A design team met with 400 residents over 10 months to avoid that mistake in planning for the St. Helena school, Washington said.

What residents wanted most, Jenkins Marchel learned, was a return to a community learning style in which students interact with local residents and businesses — and a school that communicates closely with parents. They also wanted to see the schooling impart the value islanders have for the seaside landscape and their traditions so children can see themselves living there “for their entire lives,” if they choose, Jenkins Marchel said.

Facilities focus on community, too

The physical set up of Sea Islands Heritage Academy will be different. Different ages of students, for example, will sharing classrooms to facilitate learning.

The academy also is working with a national charter school facilities development organization called Building Hope to design a campus that looks and feels like a family compound with multiple buildings.

Sea Islands Heritage Academy is in the process of closing on a parcel of land on St. Helena Island that will become its permanent home, with a projected opening for the 2026 school year. This is a design of the proposed facility.
Sea Islands Heritage Academy is in the process of closing on a parcel of land on St. Helena Island that will become its permanent home, with a projected opening for the 2026 school year. This is a design of the proposed facility.

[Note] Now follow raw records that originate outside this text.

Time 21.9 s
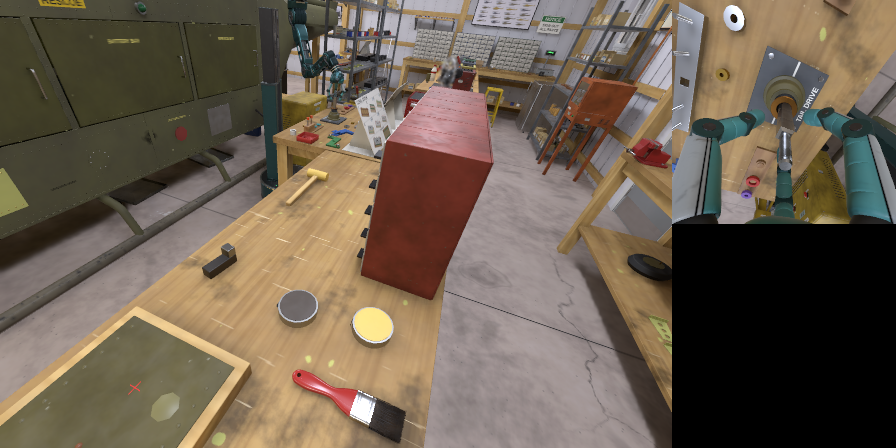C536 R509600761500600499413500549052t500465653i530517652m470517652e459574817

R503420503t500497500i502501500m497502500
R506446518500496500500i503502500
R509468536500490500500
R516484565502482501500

The school is in the process of closing on the purchase of land along Sea Island Parkway on St. Helena where the permanent campus facilities will be constructed and ready for use in January 2026.

In the meantime, while the permanent campus is under development, a temporary site with modular units that can serve up to 126 students has been approved at Grace Chapel AME Church on Lady’s Island.

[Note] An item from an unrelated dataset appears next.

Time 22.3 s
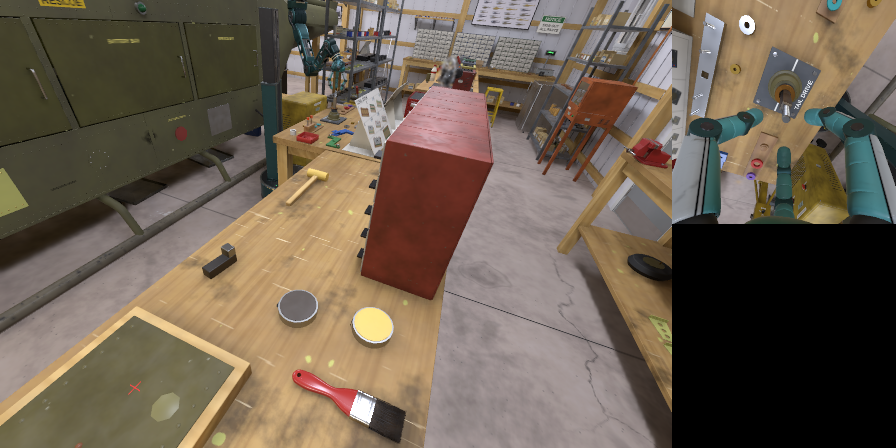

During the first year, the school is accepting 6th and 7th graders but a grade level will be added each year thereafter with the eventual goal of serving 500 students in grades 6-12 at the new St. Helena Island facility.

‘My forever home’

Jenkins Marchel decided to move from New York to the Lowcountry in the first place after the 2018 death of her grandfather, who was born in South Carolina’s Whitehall area, a place she had visited while growing up in New York. She drew a 60-mile radius around Savannah and soon found herself driving along Martin Luther King Jr. Drive on St. Helena Island, past the live oaks nearly as old as the country. She stopped at a church where a woman was selling plates of fish and rice and beans. She passed the historic Penn Center, one of the country’s first schools for freed slaves — and where King would retreat in the 1960s to re-energize during the Civil Rights period. Jenkins Marchel was awestruck. “I said, ‘This is my forever home.’”

Martin Luther King Jr. Drive on St. Helena Island.
Martin Luther King Jr. Drive on St. Helena Island.

On May 26, she closed on a house purchase. The closing, by chance, happened to fall on the weekend of the Original Gullah Festival in Beaufort. Jenkins Marchel heard Aunt Pearlie Sue of the Gullah Kinfolk Traveling Theater — the creation of Anita Singleton-Prather, a Sea Islands native know as the “keeper of the culture” — entertaining audiences with Gullah-flavored stories. The timing of the purchase with the festival affirmed her decision.

A few years later, Jenkins Marchel was sitting on the porch of her St. Helena Island home hatching an idea for a new charter school that, in its own right, would celebrate Gullah/Geechee heritage.